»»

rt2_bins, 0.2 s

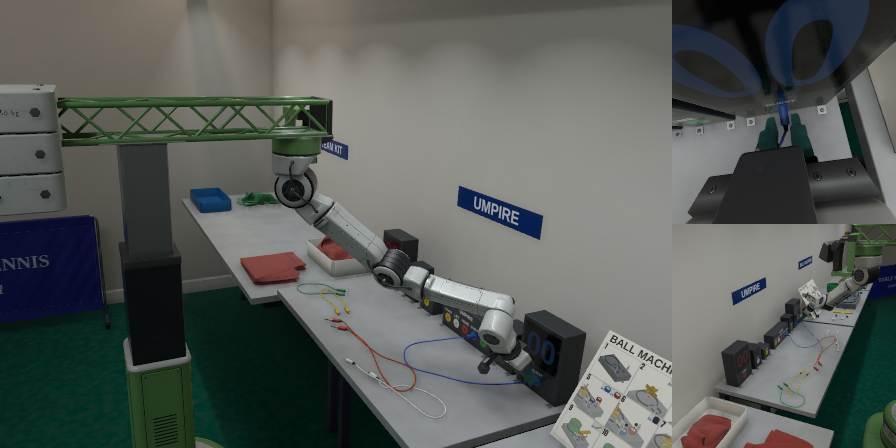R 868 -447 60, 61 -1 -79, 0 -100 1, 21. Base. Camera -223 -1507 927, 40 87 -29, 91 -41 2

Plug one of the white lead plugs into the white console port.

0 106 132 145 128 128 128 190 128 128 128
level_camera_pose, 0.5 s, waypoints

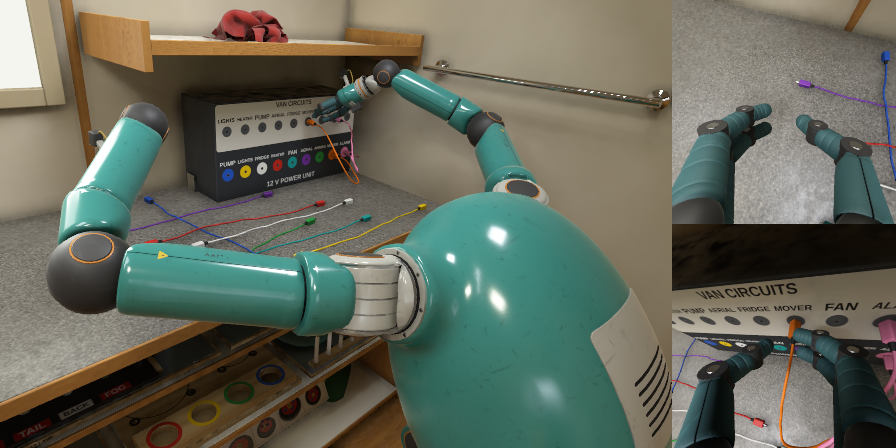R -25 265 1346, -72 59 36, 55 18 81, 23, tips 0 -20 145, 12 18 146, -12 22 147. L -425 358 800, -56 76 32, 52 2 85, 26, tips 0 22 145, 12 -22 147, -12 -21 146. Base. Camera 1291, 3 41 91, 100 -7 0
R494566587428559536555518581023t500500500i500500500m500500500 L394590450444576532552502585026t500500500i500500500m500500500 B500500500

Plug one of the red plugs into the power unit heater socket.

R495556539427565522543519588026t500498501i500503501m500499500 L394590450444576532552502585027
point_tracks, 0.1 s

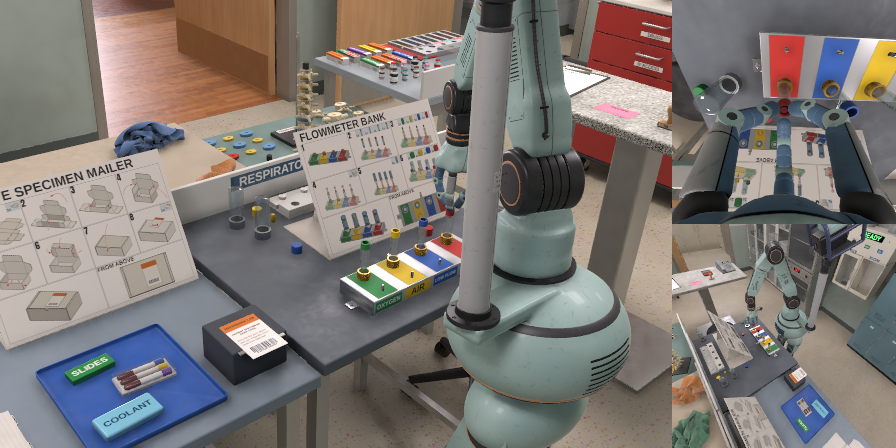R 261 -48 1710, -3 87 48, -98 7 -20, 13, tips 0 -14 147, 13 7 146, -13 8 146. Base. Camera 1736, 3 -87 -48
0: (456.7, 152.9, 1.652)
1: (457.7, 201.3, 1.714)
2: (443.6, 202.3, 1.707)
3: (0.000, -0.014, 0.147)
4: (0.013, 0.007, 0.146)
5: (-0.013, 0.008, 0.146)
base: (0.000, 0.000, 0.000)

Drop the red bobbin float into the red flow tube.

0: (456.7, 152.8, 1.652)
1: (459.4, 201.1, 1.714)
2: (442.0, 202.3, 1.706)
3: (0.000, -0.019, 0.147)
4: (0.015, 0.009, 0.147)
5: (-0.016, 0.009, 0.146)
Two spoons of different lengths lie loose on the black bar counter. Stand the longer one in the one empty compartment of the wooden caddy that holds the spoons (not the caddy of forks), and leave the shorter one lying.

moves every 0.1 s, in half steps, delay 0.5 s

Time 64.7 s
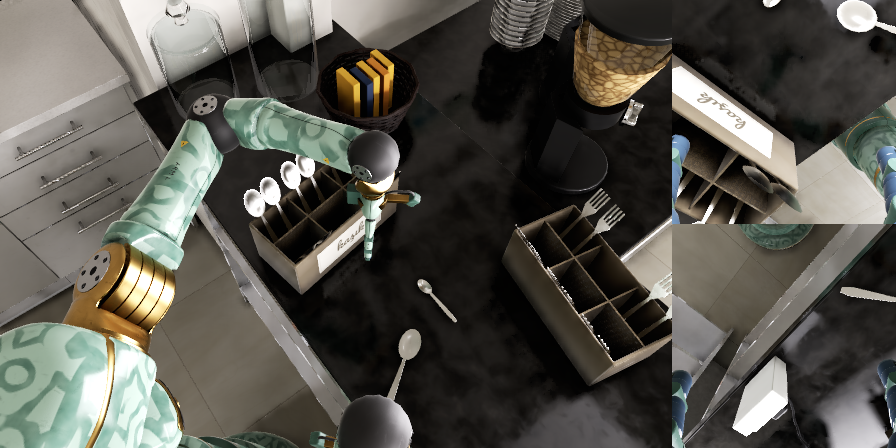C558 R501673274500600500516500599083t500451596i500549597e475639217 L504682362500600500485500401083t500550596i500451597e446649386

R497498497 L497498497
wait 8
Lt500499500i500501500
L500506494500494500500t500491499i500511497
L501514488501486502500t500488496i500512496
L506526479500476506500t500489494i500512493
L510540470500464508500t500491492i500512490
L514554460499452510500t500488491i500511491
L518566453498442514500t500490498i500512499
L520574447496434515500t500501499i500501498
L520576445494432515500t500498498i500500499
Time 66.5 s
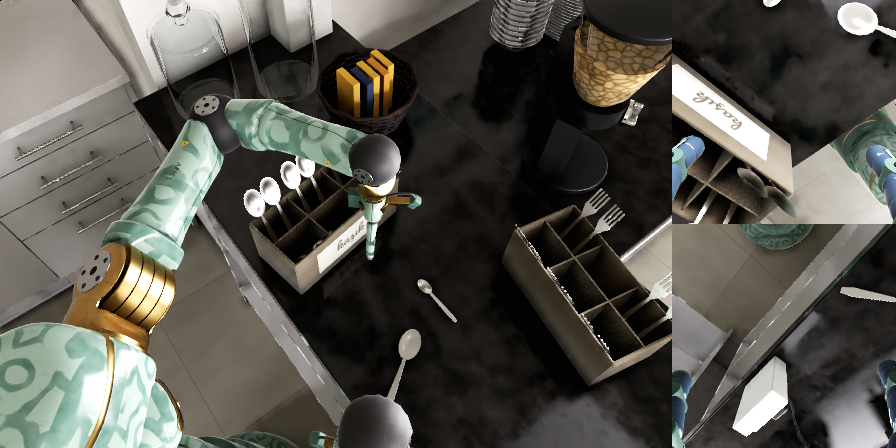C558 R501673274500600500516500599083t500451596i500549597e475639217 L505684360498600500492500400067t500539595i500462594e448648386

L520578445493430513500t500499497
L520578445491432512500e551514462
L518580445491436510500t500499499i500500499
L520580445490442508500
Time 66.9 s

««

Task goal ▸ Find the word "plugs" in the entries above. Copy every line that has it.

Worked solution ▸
Plug one of the white lead plugs into the white console port.
Plug one of the red plugs into the power unit heater socket.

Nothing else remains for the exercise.